Вот до чего довели партийные паразиты…
– На святую рифму советую не покушаться, – с раздражением предупредил участковый. – Всему есть предел, понимаешь.
– Может, мы, Федор, тогда поквакаем? – сказал Степан Сергеевич. – Только я сходить не могу. Рука, вишь, одна занята. – Он с любовью пригляделся к своей странной самоделке.
– Я враз сбегаю, там небось полна уже коробочка моей КПЗ, – сказал Федя, – хотя меня ревматизма с утра по… – Восприняв служебно-угрожающее движение желвака на щеке участкового, он выразился гораздо интеллигентней, чем намеревался: – Помучивает она меня, сукоедина.
– Ты, писатель, тиснул бы, что ли, телегу, как на родине Глинки и Твардовского с Исаковским завсельпо кислород нам перекрывает, сука такая тараканья, – скрипнул зубами участковый. – А район родственно поддерживает эту зловредную цитадель спекуляции.

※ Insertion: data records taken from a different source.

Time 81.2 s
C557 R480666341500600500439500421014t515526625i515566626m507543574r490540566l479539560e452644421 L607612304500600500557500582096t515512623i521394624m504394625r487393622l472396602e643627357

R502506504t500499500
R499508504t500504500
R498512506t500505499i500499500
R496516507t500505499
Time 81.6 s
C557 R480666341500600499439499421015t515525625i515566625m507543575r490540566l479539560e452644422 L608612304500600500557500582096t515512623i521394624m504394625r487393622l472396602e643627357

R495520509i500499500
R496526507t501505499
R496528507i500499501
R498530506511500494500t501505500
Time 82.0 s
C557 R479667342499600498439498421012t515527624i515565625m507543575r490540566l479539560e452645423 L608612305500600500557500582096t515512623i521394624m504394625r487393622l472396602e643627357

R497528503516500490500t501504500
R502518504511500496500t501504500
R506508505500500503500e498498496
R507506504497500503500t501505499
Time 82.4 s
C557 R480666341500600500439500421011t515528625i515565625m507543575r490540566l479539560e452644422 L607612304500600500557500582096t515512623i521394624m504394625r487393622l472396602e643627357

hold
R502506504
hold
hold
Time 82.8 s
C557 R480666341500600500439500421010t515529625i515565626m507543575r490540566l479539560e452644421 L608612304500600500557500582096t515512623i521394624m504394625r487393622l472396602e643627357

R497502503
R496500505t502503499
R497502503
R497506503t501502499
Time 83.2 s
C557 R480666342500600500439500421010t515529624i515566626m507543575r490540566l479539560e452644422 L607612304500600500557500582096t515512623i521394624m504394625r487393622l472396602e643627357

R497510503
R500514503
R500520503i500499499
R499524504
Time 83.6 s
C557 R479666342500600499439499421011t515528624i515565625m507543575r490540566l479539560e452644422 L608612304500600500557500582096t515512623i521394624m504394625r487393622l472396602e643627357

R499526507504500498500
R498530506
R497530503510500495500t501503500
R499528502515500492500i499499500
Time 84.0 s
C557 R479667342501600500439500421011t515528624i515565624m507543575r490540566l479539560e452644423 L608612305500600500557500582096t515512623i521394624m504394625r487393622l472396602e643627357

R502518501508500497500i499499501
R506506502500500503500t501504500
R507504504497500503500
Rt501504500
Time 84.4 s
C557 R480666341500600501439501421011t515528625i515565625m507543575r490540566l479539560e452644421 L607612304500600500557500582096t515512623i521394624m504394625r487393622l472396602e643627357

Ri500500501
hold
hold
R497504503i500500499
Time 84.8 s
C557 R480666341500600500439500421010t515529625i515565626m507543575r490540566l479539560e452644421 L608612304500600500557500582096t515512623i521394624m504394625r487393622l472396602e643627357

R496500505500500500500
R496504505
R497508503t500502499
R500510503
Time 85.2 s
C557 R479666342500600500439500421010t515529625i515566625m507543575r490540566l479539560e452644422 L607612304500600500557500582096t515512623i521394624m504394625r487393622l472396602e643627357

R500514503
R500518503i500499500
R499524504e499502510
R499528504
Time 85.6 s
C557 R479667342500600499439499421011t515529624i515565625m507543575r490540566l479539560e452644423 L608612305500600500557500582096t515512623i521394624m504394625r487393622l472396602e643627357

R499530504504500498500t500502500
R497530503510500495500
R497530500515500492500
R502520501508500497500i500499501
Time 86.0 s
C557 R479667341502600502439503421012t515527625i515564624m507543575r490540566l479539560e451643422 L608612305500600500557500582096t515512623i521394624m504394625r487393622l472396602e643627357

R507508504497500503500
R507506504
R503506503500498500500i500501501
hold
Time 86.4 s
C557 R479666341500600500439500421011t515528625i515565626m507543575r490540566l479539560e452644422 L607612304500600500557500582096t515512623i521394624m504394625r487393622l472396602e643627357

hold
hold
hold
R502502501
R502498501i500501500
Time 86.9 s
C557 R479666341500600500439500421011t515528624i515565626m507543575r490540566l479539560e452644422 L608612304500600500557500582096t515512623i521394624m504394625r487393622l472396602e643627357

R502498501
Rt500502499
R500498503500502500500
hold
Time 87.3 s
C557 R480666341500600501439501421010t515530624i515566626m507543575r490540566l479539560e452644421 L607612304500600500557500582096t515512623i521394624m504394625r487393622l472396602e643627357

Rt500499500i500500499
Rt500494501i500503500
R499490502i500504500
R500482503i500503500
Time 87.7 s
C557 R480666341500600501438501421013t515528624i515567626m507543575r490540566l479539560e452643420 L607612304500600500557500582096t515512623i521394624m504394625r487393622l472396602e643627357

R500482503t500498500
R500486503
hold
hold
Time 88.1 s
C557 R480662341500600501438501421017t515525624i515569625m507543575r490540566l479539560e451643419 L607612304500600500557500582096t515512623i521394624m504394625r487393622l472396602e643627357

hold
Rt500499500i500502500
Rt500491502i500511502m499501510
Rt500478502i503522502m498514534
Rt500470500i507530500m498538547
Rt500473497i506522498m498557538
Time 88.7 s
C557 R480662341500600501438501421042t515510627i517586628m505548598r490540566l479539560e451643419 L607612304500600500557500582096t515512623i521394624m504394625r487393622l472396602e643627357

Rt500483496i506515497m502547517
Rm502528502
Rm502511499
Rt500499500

– Не цитадель, а ци-да-тель, – угрюмо поправил Степан Сергеевич своего врага.
Тот миролюбиво возразил:
– Любой дуре известно, что по всем правилам движения букв внутри слов – ци-та-дель. Чего уж ты, Степ?
– А я говорю, что гораздо правильней будет ци-да-тель.
– Ци-та-дель, Степ.
– Ци-да-тель.
– Нет, ци-та-дель.
– А я что вмозговываю тебе целых пять минут?
– Люди! Так это ж я сказал – ци-та-дель! – начиная выходить из себя, возопил участковый.
– Ты говорил ци-да-тель.
– Я-а-а го-во-ри-и-л ци-да-те-е-ль… – повторил участковый с саркастической интонацией моего деда, и точно так же, как он, горестно покачивая головой…
Это уж потом подумалось мне, что люди – существа более глубокородственные, чем это иногда им кажется и как бы ни старались убедить их в обратном бездарные теоретики человеконенавистничества.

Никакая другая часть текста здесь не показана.